Folgende Aspekte werden thematisiert:
1) Aktuelle Situation psychiatrischer Heime in D - Herausforderungen für Anbieter & Leistungsträger - Ergebnisse einer bundesweiten Befragung (I. Steinhart)
2) Versorgungsrealität & individueller Bedarf aus der Nutzerperspektive – Was fehlt wann wo? (J. Krieger / I. Graef-Calliess
3) Unabhängiges Wohnen mit Unterstützung – Forschungsstand & Umsetzung in CH. (D. Richter)
4) Stationär Langzeit behandelte Patienten - exemplarische Daten, Ursachen & Perspektiven (M. Sieberer / I. Graef-Calliess)

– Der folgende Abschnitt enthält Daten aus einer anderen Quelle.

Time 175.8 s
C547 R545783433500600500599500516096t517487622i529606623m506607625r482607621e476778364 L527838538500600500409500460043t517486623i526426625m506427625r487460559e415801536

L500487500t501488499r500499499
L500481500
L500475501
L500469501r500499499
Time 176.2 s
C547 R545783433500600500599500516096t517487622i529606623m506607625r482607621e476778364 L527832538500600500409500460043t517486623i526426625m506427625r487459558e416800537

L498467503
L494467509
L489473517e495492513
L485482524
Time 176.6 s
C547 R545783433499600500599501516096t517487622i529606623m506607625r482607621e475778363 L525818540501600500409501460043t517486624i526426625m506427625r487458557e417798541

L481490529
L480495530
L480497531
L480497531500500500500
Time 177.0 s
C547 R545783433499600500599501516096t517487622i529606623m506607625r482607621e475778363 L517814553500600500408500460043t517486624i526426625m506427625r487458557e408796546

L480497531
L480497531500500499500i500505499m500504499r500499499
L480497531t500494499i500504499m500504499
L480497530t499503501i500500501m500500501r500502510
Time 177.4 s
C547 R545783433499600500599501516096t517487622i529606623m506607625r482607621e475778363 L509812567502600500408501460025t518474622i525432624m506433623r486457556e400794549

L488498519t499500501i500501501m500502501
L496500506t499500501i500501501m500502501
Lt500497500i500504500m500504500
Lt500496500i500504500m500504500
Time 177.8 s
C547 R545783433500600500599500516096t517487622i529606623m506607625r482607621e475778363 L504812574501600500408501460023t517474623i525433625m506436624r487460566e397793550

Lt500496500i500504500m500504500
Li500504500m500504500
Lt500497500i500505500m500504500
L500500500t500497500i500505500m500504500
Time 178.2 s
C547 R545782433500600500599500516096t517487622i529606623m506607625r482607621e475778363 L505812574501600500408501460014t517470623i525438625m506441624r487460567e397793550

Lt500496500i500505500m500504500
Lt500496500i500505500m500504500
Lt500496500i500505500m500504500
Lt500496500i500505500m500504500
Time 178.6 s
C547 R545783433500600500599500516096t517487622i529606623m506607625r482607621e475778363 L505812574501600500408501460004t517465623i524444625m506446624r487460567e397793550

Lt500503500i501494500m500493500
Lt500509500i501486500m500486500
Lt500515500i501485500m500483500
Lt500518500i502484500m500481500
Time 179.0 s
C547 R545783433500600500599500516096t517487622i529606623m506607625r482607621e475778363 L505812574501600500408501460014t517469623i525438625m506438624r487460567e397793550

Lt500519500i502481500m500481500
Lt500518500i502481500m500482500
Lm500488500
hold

Die aktuelle Situation der psychiatrischen Heime in Deutschland – Herausforderungen für Anbieter und Leistungsträger – Ergebnisse einer bundesweiten Befragung
Ingmar Steinhart, Bielefeld (Germany)
Details anzeigen
Autor:in:
Ingmar Steinhart, Bielefeld (Germany)
Die BMG geförderte Studie „Menschen in Heimen“ fokussierte sich auf die Beschreibung der bundesweiten Unterstützungslandschaft für Menschen mit wesentlichen seelischen Behinderungen und sehr hohen Hilfebedarfen, die in offenen und geschlossenen stationären Einrichtungen (inkl. CMA) der Eingliederungshilfe (SGB XII) unterstützt werden. Die Datenerhebung erfolgte mittels einer bundesweiten Online-Befragung von Heimleitungen, der Rücklauf ist mit 20% aufgrund der Datenlage als gut zu bezeichnen. Im Vortrag werden folgende Einzelergebnisse vorgestellt: Die Personalausstattung der Heime folgt überwiegend - entgegen dem Anspruch des Bundesteilhabegesetzes - einer einrichtungszentrierten als personenorientierten Logik. Nicht einmal die Hälfte der Heime hat ein eigenes Versorgungsgebiet und einen Versorgungsauftrag vergleichbar zur üblichen Praxis psychiatrischer Kliniken; auch finanziell wie personell fehlt in der Regel ein Grundverständnis und eine entsprechende Ausstattung seitens der Leistungsträger. In der Datenauswertung stellte sich ein Mangel an passgenauen Angeboten heraus, sowohl im Anschluss an das stationäre Wohnen als auch als Alternative zur geschlossenen Unterbringung, sodass auch heute noch Menschen fernab ihrer Heimat untergebracht werden. Anhand der hohen Zuweisungsraten aus dem klinischen Kontext wird deutlich, dass die Lösung der Thematik jedoch nicht in den offenen bzw. geschlossenen Heimen selbst liegt, sondern primär vor der Heimaufnahme, d.h. in der Steuerung durch die Gemeindepsychiatrie insgesamt und in der Ausgestaltung und Refinanzierung ihrer Unterstützungsangebote. Insbesondere die Schnittstelle zwischen Klinik und Wohnheim bedarf einer qualifizierten und regional ausgerichteten Optimierung
Unabhängiges Wohnen mit Unterstützung – Forschungsstand und Umsetzung in der Schweiz
Dirk Richter, Bern (Switzerland)
Details anzeigen
Autor:in:
Dirk Richter, Bern (Switzerland)
Nach mehreren Jahrzehnten der wissenschaftlichen Vernachlässigung erlebt die Wohnforschung im Kontext der psychiatrischen Versorgung aktuell einen Aufschwung. Diese Entwicklung wird vorangetrieben durch grosse internationale Forschungsprojekte wie die 'Housing First'-Programme in den USA und Kanada sowie durch politische Entwicklungen wie der UN-Behindertenrechtskonvention, die Menschen mit Wohnunterstützungsbedarf in der psychiatrischen Versorgung deutlich mehr Autonomie zuspricht, als dies bis anhin der Fall gewesen ist.
Das unabhängige Wohnen mit Unterstützung entwickelt sich in diesem Zusammenhang als die Wohnform, die von den meisten Personen mit Unterstützungsbedarf präferiert wird und zu der zunehmend auch wissenschaftliche Evidenz vorhanden ist. Der Beitrag berichtet über internationale Entwicklungen sowie über die Umsetzung von unterstützten Wohnformen in der Schweiz.